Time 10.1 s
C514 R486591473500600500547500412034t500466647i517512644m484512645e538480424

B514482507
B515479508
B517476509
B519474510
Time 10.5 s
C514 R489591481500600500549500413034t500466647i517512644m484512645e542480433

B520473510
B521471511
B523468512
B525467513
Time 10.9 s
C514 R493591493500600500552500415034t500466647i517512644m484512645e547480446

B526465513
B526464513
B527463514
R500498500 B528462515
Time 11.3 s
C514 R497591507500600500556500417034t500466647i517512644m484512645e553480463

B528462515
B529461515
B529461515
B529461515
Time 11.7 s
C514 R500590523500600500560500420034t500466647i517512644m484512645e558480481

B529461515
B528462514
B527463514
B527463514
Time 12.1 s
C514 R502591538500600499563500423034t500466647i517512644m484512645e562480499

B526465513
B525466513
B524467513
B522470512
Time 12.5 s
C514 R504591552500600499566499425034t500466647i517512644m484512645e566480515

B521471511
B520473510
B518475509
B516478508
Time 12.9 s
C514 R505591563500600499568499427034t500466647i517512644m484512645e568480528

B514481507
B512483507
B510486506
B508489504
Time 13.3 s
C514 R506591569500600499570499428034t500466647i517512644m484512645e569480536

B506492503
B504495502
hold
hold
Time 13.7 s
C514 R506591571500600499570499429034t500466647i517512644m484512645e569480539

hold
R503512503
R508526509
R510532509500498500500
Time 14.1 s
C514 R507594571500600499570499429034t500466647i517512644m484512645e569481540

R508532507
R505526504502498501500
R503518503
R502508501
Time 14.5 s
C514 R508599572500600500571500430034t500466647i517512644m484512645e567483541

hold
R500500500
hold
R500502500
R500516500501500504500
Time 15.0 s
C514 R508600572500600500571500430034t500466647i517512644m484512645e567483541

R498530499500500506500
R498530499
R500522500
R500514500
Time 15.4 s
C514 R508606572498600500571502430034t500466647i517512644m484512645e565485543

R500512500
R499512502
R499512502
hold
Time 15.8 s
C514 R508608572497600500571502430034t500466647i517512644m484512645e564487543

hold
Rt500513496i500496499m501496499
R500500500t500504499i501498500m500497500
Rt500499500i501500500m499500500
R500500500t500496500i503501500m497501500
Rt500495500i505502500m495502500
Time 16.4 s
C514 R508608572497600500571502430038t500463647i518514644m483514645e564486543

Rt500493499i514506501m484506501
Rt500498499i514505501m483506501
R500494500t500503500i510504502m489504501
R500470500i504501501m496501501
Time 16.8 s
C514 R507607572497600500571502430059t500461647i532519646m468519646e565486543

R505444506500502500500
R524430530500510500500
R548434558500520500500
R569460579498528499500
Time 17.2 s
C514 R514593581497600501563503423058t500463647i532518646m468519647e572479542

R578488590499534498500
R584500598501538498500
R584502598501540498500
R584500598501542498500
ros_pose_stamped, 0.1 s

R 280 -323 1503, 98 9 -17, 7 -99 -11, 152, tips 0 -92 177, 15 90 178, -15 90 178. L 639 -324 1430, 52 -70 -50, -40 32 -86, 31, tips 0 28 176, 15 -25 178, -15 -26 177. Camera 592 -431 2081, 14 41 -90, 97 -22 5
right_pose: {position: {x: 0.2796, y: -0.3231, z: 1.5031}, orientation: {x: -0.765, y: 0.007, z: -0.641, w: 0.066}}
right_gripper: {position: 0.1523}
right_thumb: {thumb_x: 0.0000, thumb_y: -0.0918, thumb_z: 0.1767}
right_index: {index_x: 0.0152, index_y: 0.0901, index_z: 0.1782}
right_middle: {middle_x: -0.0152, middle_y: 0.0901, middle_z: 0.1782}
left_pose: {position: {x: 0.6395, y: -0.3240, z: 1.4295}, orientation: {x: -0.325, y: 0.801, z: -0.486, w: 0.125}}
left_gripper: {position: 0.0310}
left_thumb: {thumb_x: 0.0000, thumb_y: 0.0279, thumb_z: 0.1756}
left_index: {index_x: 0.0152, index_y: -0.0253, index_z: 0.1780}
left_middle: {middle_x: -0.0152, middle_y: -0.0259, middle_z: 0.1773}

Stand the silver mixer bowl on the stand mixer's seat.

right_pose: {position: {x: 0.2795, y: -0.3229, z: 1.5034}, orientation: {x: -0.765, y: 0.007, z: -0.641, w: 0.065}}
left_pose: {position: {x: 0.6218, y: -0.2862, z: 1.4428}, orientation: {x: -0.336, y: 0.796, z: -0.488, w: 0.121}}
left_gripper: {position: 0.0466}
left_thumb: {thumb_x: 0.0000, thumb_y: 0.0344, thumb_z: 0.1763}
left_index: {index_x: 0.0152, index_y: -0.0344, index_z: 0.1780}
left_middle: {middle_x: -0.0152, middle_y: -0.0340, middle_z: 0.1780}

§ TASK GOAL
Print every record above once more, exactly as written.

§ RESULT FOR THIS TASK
Time 10.1 s
C514 R486591473500600500547500412034t500466647i517512644m484512645e538480424

B514482507
B515479508
B517476509
B519474510
Time 10.5 s
C514 R489591481500600500549500413034t500466647i517512644m484512645e542480433

B520473510
B521471511
B523468512
B525467513
Time 10.9 s
C514 R493591493500600500552500415034t500466647i517512644m484512645e547480446

B526465513
B526464513
B527463514
R500498500 B528462515
Time 11.3 s
C514 R497591507500600500556500417034t500466647i517512644m484512645e553480463

B528462515
B529461515
B529461515
B529461515
Time 11.7 s
C514 R500590523500600500560500420034t500466647i517512644m484512645e558480481

B529461515
B528462514
B527463514
B527463514
Time 12.1 s
C514 R502591538500600499563500423034t500466647i517512644m484512645e562480499

B526465513
B525466513
B524467513
B522470512
Time 12.5 s
C514 R504591552500600499566499425034t500466647i517512644m484512645e566480515

B521471511
B520473510
B518475509
B516478508
Time 12.9 s
C514 R505591563500600499568499427034t500466647i517512644m484512645e568480528

B514481507
B512483507
B510486506
B508489504
Time 13.3 s
C514 R506591569500600499570499428034t500466647i517512644m484512645e569480536

B506492503
B504495502
hold
hold
Time 13.7 s
C514 R506591571500600499570499429034t500466647i517512644m484512645e569480539

hold
R503512503
R508526509
R510532509500498500500
Time 14.1 s
C514 R507594571500600499570499429034t500466647i517512644m484512645e569481540

R508532507
R505526504502498501500
R503518503
R502508501
Time 14.5 s
C514 R508599572500600500571500430034t500466647i517512644m484512645e567483541

hold
R500500500
hold
R500502500
R500516500501500504500
Time 15.0 s
C514 R508600572500600500571500430034t500466647i517512644m484512645e567483541

R498530499500500506500
R498530499
R500522500
R500514500
Time 15.4 s
C514 R508606572498600500571502430034t500466647i517512644m484512645e565485543

R500512500
R499512502
R499512502
hold
Time 15.8 s
C514 R508608572497600500571502430034t500466647i517512644m484512645e564487543

hold
Rt500513496i500496499m501496499
R500500500t500504499i501498500m500497500
Rt500499500i501500500m499500500
R500500500t500496500i503501500m497501500
Rt500495500i505502500m495502500
Time 16.4 s
C514 R508608572497600500571502430038t500463647i518514644m483514645e564486543

Rt500493499i514506501m484506501
Rt500498499i514505501m483506501
R500494500t500503500i510504502m489504501
R500470500i504501501m496501501
Time 16.8 s
C514 R507607572497600500571502430059t500461647i532519646m468519646e565486543

R505444506500502500500
R524430530500510500500
R548434558500520500500
R569460579498528499500
Time 17.2 s
C514 R514593581497600501563503423058t500463647i532518646m468519647e572479542

R578488590499534498500
R584500598501538498500
R584502598501540498500
R584500598501542498500
ros_pose_stamped, 0.1 s

R 280 -323 1503, 98 9 -17, 7 -99 -11, 152, tips 0 -92 177, 15 90 178, -15 90 178. L 639 -324 1430, 52 -70 -50, -40 32 -86, 31, tips 0 28 176, 15 -25 178, -15 -26 177. Camera 592 -431 2081, 14 41 -90, 97 -22 5
right_pose: {position: {x: 0.2796, y: -0.3231, z: 1.5031}, orientation: {x: -0.765, y: 0.007, z: -0.641, w: 0.066}}
right_gripper: {position: 0.1523}
right_thumb: {thumb_x: 0.0000, thumb_y: -0.0918, thumb_z: 0.1767}
right_index: {index_x: 0.0152, index_y: 0.0901, index_z: 0.1782}
right_middle: {middle_x: -0.0152, middle_y: 0.0901, middle_z: 0.1782}
left_pose: {position: {x: 0.6395, y: -0.3240, z: 1.4295}, orientation: {x: -0.325, y: 0.801, z: -0.486, w: 0.125}}
left_gripper: {position: 0.0310}
left_thumb: {thumb_x: 0.0000, thumb_y: 0.0279, thumb_z: 0.1756}
left_index: {index_x: 0.0152, index_y: -0.0253, index_z: 0.1780}
left_middle: {middle_x: -0.0152, middle_y: -0.0259, middle_z: 0.1773}

Stand the silver mixer bowl on the stand mixer's seat.

right_pose: {position: {x: 0.2795, y: -0.3229, z: 1.5034}, orientation: {x: -0.765, y: 0.007, z: -0.641, w: 0.065}}
left_pose: {position: {x: 0.6218, y: -0.2862, z: 1.4428}, orientation: {x: -0.336, y: 0.796, z: -0.488, w: 0.121}}
left_gripper: {position: 0.0466}
left_thumb: {thumb_x: 0.0000, thumb_y: 0.0344, thumb_z: 0.1763}
left_index: {index_x: 0.0152, index_y: -0.0344, index_z: 0.1780}
left_middle: {middle_x: -0.0152, middle_y: -0.0340, middle_z: 0.1780}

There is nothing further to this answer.